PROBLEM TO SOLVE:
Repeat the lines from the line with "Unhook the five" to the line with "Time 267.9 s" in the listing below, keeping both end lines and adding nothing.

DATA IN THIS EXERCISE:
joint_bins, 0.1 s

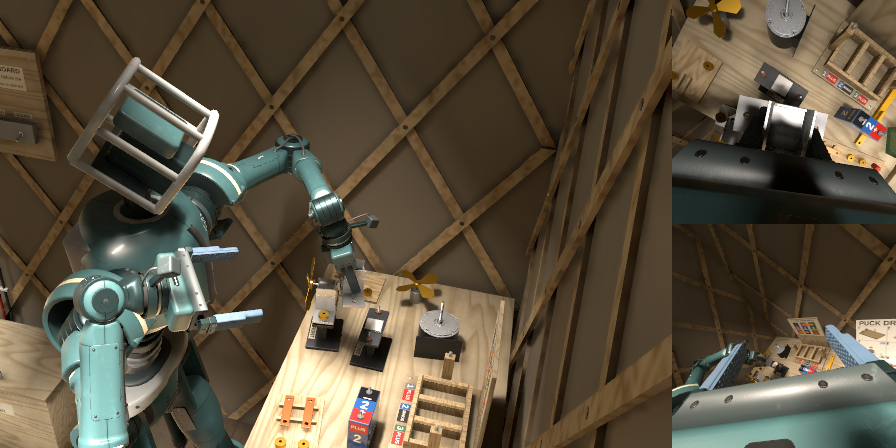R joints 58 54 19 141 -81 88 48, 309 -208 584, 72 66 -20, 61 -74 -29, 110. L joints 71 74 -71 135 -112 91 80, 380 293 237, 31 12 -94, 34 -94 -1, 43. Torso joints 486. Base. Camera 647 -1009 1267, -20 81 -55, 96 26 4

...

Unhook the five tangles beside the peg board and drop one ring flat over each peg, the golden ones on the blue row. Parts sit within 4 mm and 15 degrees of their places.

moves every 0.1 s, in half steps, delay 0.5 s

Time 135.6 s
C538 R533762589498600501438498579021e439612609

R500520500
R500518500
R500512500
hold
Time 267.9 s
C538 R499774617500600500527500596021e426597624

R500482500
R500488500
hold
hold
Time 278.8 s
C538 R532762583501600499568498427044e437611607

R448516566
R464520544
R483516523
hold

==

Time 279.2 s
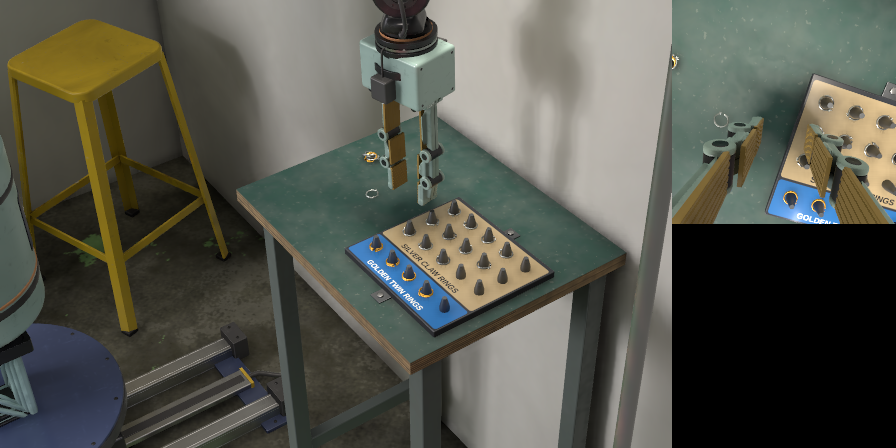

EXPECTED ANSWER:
Unhook the five tangles beside the peg board and drop one ring flat over each peg, the golden ones on the blue row. Parts sit within 4 mm and 15 degrees of their places.

moves every 0.1 s, in half steps, delay 0.5 s

Time 135.6 s
C538 R533762589498600501438498579021e439612609

R500520500
R500518500
R500512500
hold
Time 267.9 s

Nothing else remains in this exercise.